Together they looked through the glass as Illyr dipped away behind the horizon, leaving only a sky filled with the dark sparkle of a million faraway suns.
“Hmm,” said Syl.
“Honestly Syl, it is possible. Why shouldn’t you come to the ball? Tanit has some sway with Syrene, and I’m one of the Gifted, and you’re my closest friend. Maybe Tanit could help swing it for you if I asked her. You’d really have to be nice to her, though.

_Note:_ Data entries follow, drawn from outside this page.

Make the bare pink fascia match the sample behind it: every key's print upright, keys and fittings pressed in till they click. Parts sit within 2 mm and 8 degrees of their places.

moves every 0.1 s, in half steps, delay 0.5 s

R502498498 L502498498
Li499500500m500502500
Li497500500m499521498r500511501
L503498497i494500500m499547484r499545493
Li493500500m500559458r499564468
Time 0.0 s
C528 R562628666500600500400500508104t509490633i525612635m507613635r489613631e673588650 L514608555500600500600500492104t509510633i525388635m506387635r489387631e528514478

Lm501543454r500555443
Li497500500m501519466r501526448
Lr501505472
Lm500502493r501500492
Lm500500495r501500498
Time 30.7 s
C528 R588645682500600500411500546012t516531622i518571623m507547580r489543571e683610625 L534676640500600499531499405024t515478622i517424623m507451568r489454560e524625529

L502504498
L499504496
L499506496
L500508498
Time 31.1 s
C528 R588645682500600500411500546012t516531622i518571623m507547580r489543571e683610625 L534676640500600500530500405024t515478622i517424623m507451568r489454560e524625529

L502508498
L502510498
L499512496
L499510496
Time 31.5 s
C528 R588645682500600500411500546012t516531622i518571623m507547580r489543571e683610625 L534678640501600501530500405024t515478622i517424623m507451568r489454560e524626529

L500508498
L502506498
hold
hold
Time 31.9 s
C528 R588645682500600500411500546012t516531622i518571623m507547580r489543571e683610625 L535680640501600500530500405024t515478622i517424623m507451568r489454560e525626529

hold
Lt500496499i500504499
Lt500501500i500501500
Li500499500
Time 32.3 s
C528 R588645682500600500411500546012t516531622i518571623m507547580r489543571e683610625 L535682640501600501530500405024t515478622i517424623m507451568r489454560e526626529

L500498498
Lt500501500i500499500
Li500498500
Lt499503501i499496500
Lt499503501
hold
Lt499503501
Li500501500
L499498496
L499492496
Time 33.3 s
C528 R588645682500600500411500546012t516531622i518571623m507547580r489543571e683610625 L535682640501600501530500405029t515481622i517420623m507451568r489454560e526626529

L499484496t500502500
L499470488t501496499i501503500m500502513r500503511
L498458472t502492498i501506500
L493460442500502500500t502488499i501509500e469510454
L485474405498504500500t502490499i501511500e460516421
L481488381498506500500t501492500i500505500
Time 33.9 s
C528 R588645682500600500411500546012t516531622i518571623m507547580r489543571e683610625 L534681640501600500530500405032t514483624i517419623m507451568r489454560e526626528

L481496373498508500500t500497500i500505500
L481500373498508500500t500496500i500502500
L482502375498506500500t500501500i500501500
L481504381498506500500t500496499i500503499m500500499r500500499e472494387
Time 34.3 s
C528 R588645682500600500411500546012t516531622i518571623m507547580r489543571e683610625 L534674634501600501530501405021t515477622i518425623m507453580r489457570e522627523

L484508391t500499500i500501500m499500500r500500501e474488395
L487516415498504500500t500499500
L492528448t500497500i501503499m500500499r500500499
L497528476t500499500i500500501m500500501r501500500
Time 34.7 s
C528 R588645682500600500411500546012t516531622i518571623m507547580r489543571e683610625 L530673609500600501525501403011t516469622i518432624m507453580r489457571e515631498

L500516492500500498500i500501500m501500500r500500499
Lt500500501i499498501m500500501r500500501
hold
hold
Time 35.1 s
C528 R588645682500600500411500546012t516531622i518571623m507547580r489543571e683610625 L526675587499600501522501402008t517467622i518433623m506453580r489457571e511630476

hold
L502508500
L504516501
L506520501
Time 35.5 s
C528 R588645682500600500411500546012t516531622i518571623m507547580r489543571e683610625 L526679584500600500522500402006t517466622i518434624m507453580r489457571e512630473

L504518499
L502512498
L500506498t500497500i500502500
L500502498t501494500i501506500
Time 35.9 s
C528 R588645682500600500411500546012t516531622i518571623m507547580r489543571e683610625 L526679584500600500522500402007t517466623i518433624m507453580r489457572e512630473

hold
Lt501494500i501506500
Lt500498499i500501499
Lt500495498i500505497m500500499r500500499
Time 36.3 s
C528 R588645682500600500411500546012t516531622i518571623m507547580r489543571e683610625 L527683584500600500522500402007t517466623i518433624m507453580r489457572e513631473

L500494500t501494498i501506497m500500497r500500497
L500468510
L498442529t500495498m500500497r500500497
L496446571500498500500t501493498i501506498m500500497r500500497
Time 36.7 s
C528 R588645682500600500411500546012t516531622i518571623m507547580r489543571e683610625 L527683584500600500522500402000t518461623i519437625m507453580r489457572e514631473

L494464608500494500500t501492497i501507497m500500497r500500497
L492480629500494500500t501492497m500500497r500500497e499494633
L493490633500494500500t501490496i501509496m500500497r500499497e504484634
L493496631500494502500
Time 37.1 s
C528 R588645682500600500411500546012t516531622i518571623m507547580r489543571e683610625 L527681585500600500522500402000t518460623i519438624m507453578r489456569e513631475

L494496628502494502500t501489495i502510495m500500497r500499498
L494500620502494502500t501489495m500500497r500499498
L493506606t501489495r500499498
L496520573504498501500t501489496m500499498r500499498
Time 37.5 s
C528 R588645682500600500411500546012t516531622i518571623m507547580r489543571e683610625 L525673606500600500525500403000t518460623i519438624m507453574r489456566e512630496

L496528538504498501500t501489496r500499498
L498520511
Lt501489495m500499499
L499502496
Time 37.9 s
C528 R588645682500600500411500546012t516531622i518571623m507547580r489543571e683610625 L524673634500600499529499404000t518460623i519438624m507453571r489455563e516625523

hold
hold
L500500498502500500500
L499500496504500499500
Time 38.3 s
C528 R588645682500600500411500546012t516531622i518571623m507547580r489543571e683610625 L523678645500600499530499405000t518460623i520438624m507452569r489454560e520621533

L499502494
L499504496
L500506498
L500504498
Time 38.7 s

Properly nice.”
Syl laughed despite herself.
“Ani,” she said, “if Tanit really has any sway with Syrene, and if Tanit knows I want to go to the Genesis Ball, then you can be certain that I’ll be the last person in all the worlds to be invited. No, I shall remain here by the hearth, hugging my pumpkin and polishing my glass slippers, and you can tell me all about it when your carriage brings you home.”
Ani laughed too. “Oh, poor Cinderella. So am I an ugly stepsister then?”
“Well, not that ugly . . .”
“Thanks. I think.”
“Maybe just a rather homely one. Plain, even.”
“Shut up, Syl.”
“I will if you’ve got any more cremos.”
“Lord, I wish. You never know, though. A fairy godmother may wave her wand yet.”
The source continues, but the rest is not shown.